Plaintiff's witnesses deny the use of the unit rule but admit that quantities, costs and sale prices were considered. They say the similarity is a mere coincidence. We agree. In Ranck v. City of Cedar Rapids, 134 Iowa 563, 566, 111 N.W. 1027, it was held proper for an owner to prove the presence and value of undeveloped mineral deposits in the land taken.

As hereinafter discussed the socalled unit rule is not the measure of damage. Neither is the contemplated profit from the use of real estate. All of the various factors, however, may be considered in determining before and after value. Multiplying production units by the market price per unit does not fix value but the producing ability of real estate has a definite bearing on value. Anticipated profit has too many variables including managerial skill to be the sole basis for fixing value, but the hope for gain is a motivating element in the purchase of commercial property. Income and profit are not necessarily the same.
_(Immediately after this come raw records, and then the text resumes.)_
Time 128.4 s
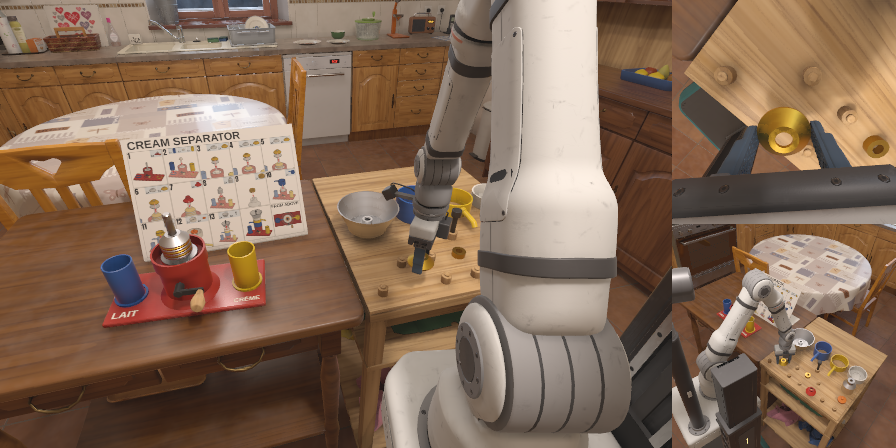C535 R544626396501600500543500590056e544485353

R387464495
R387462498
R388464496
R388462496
Here the leasehold was not for ordinary use on a recurring basis. Plaintiff's right and his only right was to exploit, mine, deplete and sell the actual physical property constituting a part of the real estate. If he had been permitted to continue under his lease 45,000 yards of the real estate would have been removed and a hole in the ground would have remained. What plaintiff actually owned was the right to remove and sell gravel. The value of what he had to sell, less the cost incident thereto, would certainly be indicative of value. It might be the most important indicia in the case at bar because when plaintiff finished removing the gravel nothing of value would be left. To a man in the gravel...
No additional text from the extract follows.